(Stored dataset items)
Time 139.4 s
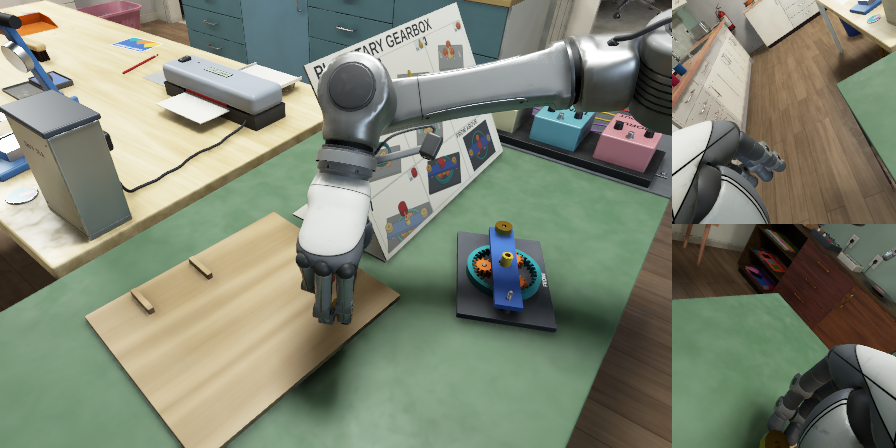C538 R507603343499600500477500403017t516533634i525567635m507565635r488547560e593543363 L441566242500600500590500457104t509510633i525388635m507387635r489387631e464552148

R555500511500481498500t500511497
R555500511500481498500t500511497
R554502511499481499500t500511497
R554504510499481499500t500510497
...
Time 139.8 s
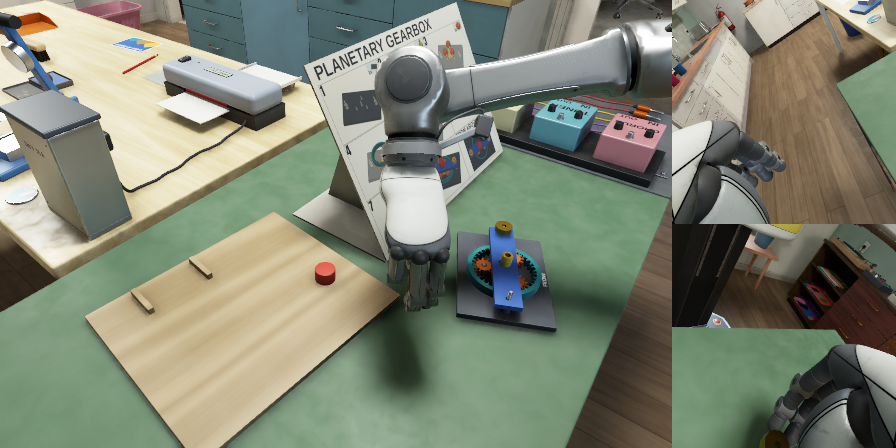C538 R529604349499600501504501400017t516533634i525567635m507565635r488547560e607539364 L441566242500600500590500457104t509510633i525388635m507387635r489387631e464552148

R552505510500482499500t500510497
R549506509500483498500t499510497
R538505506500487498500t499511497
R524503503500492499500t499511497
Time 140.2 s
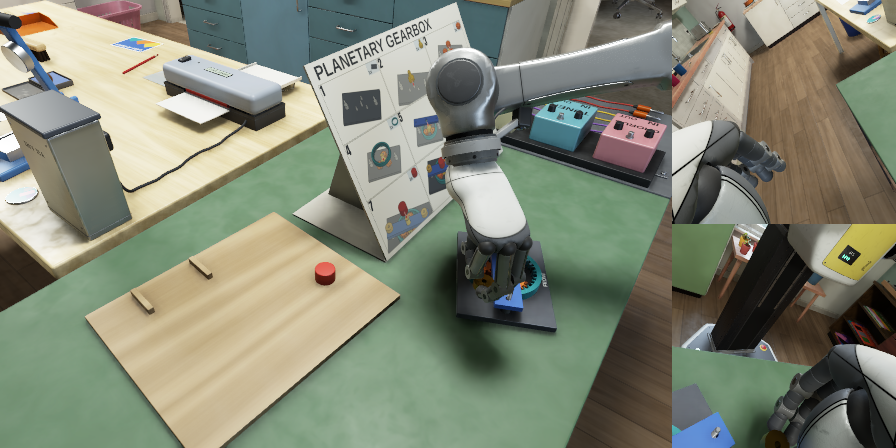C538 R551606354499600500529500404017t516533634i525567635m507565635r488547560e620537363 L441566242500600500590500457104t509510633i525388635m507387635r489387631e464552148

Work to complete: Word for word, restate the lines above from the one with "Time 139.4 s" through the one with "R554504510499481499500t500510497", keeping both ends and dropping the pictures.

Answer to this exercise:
Time 139.4 s
C538 R507603343499600500477500403017t516533634i525567635m507565635r488547560e593543363 L441566242500600500590500457104t509510633i525388635m507387635r489387631e464552148

R555500511500481498500t500511497
R555500511500481498500t500511497
R554502511499481499500t500511497
R554504510499481499500t500510497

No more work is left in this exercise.